In the event of a Lok Sabha election, Banerjee expects to win up to 32 seats in West Bengal, 12 seats more than the Trinamool's current tally. With this in mind, she is believed to be working for a fresh realignment of parties from both the NDA and the UPA. However, she does not want to make the mistake that the CPI(M)'s Prakash Karat made in 2009, and would not pull out of the government unless she is certain that elections will follow. Also, alienating the Muslim vote bank is a key concern, which is one reason she is cautious about an alliance with the BJP.

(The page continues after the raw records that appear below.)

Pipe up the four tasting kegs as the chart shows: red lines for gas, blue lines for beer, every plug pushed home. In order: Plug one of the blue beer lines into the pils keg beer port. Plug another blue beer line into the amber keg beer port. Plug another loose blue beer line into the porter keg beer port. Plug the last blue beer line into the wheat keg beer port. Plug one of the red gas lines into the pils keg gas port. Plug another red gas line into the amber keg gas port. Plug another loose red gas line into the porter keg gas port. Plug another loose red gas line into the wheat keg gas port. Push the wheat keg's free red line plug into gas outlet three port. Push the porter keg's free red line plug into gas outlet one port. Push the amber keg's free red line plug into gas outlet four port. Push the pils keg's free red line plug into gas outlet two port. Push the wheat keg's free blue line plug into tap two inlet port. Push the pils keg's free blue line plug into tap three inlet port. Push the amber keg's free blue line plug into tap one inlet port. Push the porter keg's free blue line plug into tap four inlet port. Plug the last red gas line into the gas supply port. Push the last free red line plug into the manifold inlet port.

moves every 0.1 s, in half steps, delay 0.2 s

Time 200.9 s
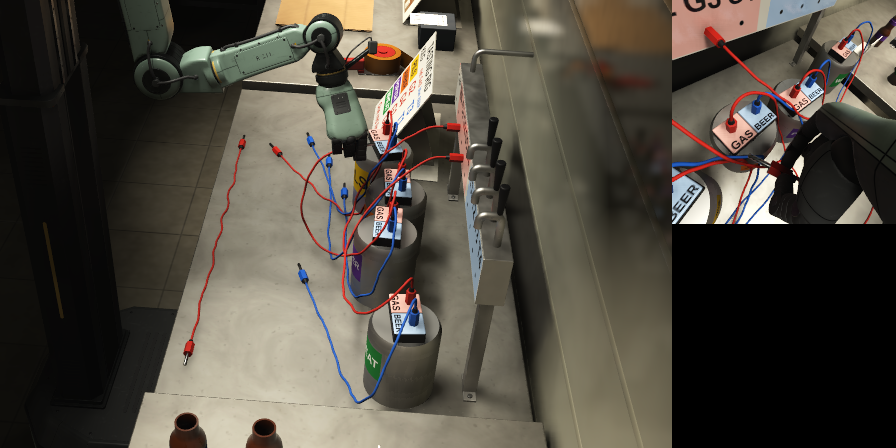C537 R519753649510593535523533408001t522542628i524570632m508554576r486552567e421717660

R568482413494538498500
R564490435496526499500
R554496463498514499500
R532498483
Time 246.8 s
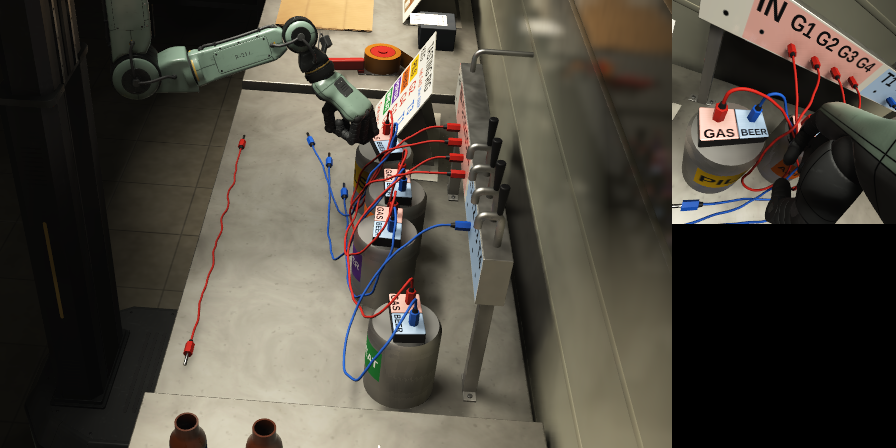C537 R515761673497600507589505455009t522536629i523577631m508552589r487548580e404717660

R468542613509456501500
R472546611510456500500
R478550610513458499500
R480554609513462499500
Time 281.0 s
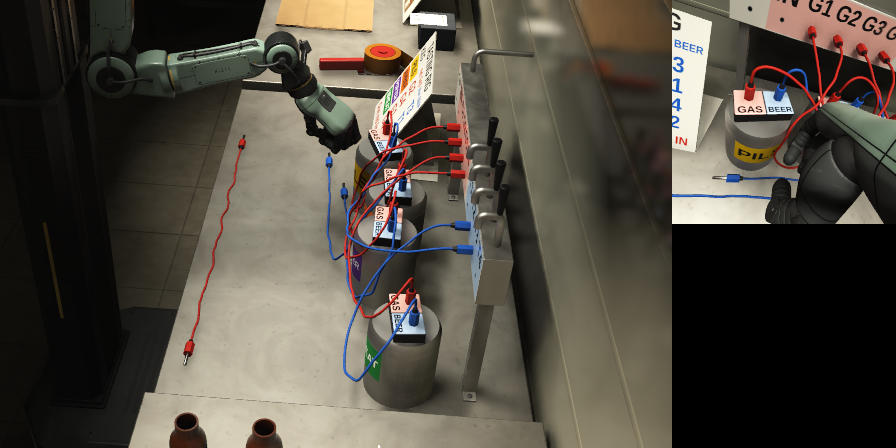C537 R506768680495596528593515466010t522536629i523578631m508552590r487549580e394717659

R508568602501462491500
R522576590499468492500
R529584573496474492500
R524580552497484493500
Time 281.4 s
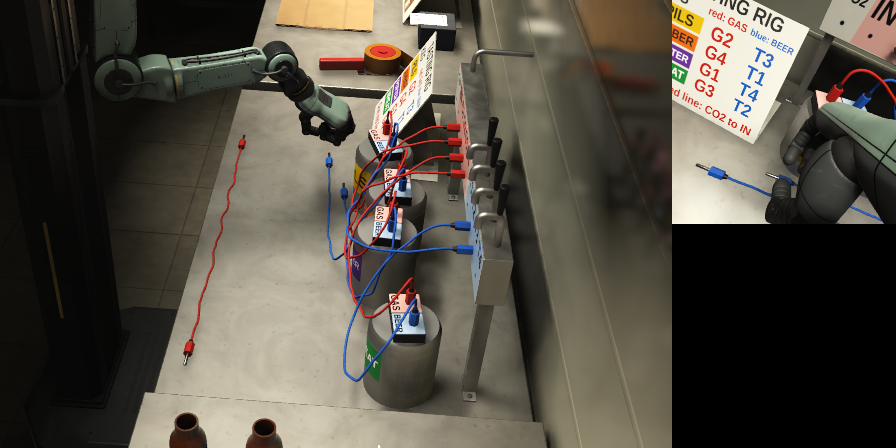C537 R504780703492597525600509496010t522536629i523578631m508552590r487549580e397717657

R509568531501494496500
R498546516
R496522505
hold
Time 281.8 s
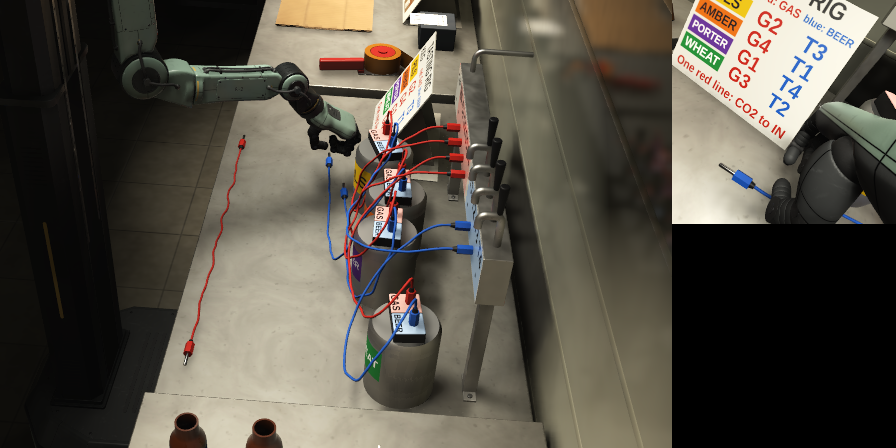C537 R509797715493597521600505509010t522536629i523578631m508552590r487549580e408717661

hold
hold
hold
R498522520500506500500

Banerjee's complex political moves have left her arch rivals, the  Left Front, in a tight bind. Having earlier indicated that they had no problems with Mukherjee, Left leaders were irked with the Congress delaying on naming a candidate. However, they did not have many options. They could not go with Sangma because the BJP decided to support him. Banerjee narrowed down the options for them by rejecting Mukherjee outrightly. “It is the government that makes policies and not the President,” said the CPI's D. Raja. At a meeting on June 21, the CPI(M) and the Forward Bloc decided to back Mukherjee, and the CPI and the RSP decided to abstain from voting.

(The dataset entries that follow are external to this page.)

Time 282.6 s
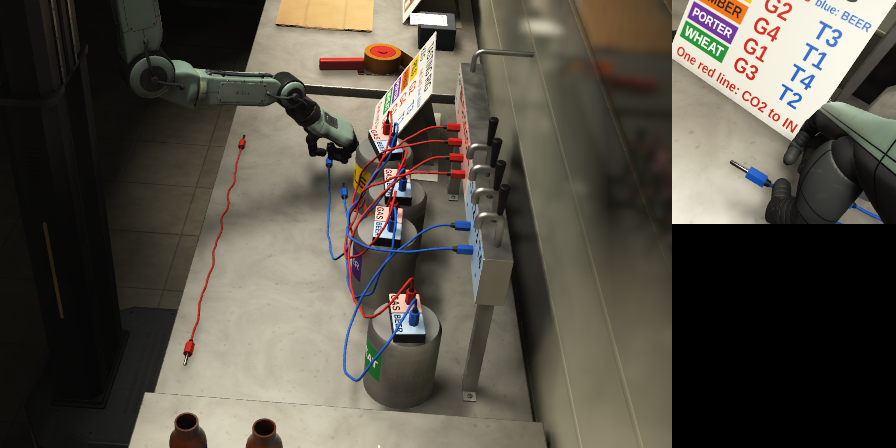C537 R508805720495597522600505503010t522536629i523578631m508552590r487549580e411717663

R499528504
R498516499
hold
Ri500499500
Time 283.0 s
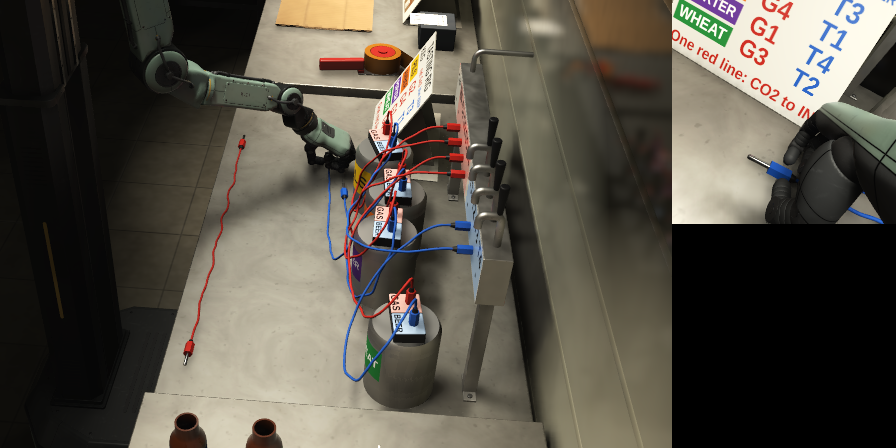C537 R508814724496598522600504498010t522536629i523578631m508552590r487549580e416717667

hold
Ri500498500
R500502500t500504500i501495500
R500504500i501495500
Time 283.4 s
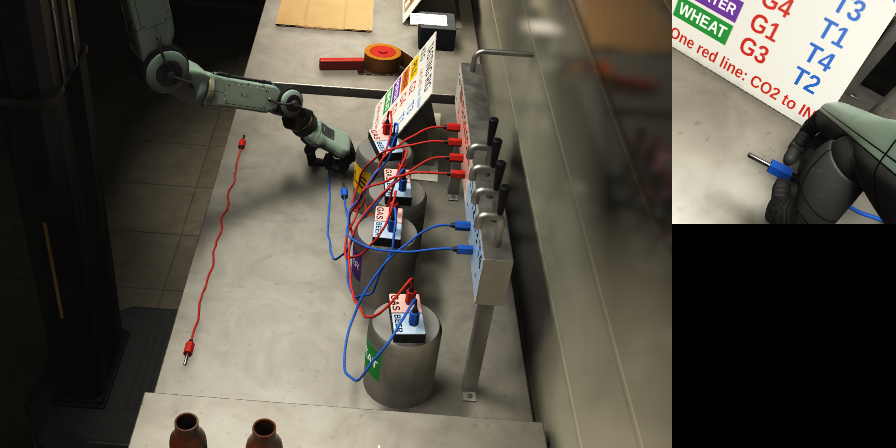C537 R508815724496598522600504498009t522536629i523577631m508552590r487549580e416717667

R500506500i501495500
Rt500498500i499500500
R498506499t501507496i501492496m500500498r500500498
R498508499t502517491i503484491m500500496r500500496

Interestingly, in a bid to engineer his dream of a consensus or at least a super majority, Mukherjee called up Trinamool MPs individually seeking their support. This did not go down well with the Trinamool leadership, forcing party leader Derek O'Brien to suggest in a tweet that it was beneath the dignity of the office of President.
The Trinamool seems to have two clear options: abstain from voting or vote for the NDA candidate. But its MPs have a third option. Given that the President is elected through a secret ballot, some of them might vote for Pranabda.

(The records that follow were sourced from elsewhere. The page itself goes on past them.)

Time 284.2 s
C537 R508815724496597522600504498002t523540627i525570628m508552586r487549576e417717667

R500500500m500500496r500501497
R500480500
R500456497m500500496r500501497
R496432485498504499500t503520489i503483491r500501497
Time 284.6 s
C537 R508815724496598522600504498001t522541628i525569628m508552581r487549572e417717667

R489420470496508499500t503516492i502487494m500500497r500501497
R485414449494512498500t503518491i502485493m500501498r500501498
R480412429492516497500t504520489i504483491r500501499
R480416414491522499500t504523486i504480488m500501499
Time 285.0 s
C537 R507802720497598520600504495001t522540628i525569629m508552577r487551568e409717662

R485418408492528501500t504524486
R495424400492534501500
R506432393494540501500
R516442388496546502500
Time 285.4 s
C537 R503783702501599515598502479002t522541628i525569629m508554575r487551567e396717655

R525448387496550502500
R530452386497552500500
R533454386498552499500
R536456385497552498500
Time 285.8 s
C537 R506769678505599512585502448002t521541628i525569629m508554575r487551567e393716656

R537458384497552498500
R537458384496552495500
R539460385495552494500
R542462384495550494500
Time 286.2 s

As tensions simmered between the Trinamool and the Congress, so did the tensions between the BJP and the JD(U). Bihar Chief Minister Nitish Kumar had clearly suggested that the JD(U) was ready to risk leaving the NDA when he said his party preferred a “secular” prime minister. It was widely seen as an attempt to preempt the possibility of Gujarat Chief Minister Narendra Modi becoming the NDA's prime ministerial candidate. The JD(U) was patently clear that it would vote for Mukherjee irrespective of the BJP's decision.
On June 19, Mukherjee called up Shiv Sena chief Bal Thackeray and his son Uddhav seeking support. In 2007, the Sena had shocked the NDA by supporting the UPA's presidential candidate Pratibha Patil, who was from Maharashtra.
The Congress is believed to have gone shopping in the ranks of the Shiromani Akali Dal, another NDA member, as well. Apparently, the SAD bargained to make Parkash Singh Badal Vice-President, but the deal did not materialise.
Caught completely off guard by the developments, a rattled BJP  announced on June 20 that it would push for a contest, notwithstanding the possibility of losing. Once that indication came clearly, Janata Party leader Subramanian Swamy met Sangma and convinced him to quit the Nationalist Congress Party, of which he was a founder. On June 21, the BJP announced its support to Sangma.
Maharashtra's political circles, however, are abuzz with speculation that Sangma is in the race with the blessings of NCP chief Sharad Pawar. “I even expect Pawar to vote for Sangma in July,” said Swamy. According to an NCP leader, had the BJP not decided reactively, there would have been a contest. “Now, this is likely to be a symbolic, albeit politically potent, contest,” he said.
While winning or losing has by now become a technical detail, the real story, it seems, lies in the political signals that parties are using the presidential poll to send. The jostling has clearly begun for realignments in the race to the Lok Sabha polls in 2014.